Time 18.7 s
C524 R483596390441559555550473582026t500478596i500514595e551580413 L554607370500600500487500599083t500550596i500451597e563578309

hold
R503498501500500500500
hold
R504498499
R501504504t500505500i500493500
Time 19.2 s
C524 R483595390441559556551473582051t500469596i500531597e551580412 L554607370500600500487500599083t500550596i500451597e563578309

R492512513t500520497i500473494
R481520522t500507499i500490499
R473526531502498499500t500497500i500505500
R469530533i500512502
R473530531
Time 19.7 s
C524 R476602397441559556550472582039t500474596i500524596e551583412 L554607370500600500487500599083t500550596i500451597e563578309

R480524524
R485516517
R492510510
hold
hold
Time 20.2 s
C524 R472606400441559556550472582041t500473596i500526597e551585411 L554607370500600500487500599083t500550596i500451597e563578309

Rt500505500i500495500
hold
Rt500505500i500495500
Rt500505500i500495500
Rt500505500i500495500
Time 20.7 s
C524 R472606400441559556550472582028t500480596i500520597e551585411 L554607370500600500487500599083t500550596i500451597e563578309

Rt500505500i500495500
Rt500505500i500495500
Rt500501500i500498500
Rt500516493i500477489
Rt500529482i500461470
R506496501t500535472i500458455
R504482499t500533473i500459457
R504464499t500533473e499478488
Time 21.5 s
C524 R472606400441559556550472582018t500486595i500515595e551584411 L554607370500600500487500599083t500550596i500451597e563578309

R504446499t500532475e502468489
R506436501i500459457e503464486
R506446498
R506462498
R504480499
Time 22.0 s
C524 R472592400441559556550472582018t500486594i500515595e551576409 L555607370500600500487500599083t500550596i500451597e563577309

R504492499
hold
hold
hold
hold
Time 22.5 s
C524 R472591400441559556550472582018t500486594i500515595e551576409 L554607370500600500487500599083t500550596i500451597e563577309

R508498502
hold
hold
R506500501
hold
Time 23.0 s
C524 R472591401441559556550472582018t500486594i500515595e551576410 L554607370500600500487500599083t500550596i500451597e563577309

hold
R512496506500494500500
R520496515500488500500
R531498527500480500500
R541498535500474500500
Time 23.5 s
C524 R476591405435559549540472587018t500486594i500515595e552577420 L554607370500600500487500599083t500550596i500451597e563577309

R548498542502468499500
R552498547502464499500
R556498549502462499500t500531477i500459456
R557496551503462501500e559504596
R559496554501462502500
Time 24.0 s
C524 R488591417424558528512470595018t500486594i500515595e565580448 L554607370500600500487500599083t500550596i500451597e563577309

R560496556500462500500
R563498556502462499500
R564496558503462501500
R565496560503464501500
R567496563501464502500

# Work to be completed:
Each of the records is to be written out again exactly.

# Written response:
Time 18.7 s
C524 R483596390441559555550473582026t500478596i500514595e551580413 L554607370500600500487500599083t500550596i500451597e563578309

hold
R503498501500500500500
hold
R504498499
R501504504t500505500i500493500
Time 19.2 s
C524 R483595390441559556551473582051t500469596i500531597e551580412 L554607370500600500487500599083t500550596i500451597e563578309

R492512513t500520497i500473494
R481520522t500507499i500490499
R473526531502498499500t500497500i500505500
R469530533i500512502
R473530531
Time 19.7 s
C524 R476602397441559556550472582039t500474596i500524596e551583412 L554607370500600500487500599083t500550596i500451597e563578309

R480524524
R485516517
R492510510
hold
hold
Time 20.2 s
C524 R472606400441559556550472582041t500473596i500526597e551585411 L554607370500600500487500599083t500550596i500451597e563578309

Rt500505500i500495500
hold
Rt500505500i500495500
Rt500505500i500495500
Rt500505500i500495500
Time 20.7 s
C524 R472606400441559556550472582028t500480596i500520597e551585411 L554607370500600500487500599083t500550596i500451597e563578309

Rt500505500i500495500
Rt500505500i500495500
Rt500501500i500498500
Rt500516493i500477489
Rt500529482i500461470
R506496501t500535472i500458455
R504482499t500533473i500459457
R504464499t500533473e499478488
Time 21.5 s
C524 R472606400441559556550472582018t500486595i500515595e551584411 L554607370500600500487500599083t500550596i500451597e563578309

R504446499t500532475e502468489
R506436501i500459457e503464486
R506446498
R506462498
R504480499
Time 22.0 s
C524 R472592400441559556550472582018t500486594i500515595e551576409 L555607370500600500487500599083t500550596i500451597e563577309

R504492499
hold
hold
hold
hold
Time 22.5 s
C524 R472591400441559556550472582018t500486594i500515595e551576409 L554607370500600500487500599083t500550596i500451597e563577309

R508498502
hold
hold
R506500501
hold
Time 23.0 s
C524 R472591401441559556550472582018t500486594i500515595e551576410 L554607370500600500487500599083t500550596i500451597e563577309

hold
R512496506500494500500
R520496515500488500500
R531498527500480500500
R541498535500474500500
Time 23.5 s
C524 R476591405435559549540472587018t500486594i500515595e552577420 L554607370500600500487500599083t500550596i500451597e563577309

R548498542502468499500
R552498547502464499500
R556498549502462499500t500531477i500459456
R557496551503462501500e559504596
R559496554501462502500
Time 24.0 s
C524 R488591417424558528512470595018t500486594i500515595e565580448 L554607370500600500487500599083t500550596i500451597e563577309

R560496556500462500500
R563498556502462499500
R564496558503462501500
R565496560503464501500
R567496563501464502500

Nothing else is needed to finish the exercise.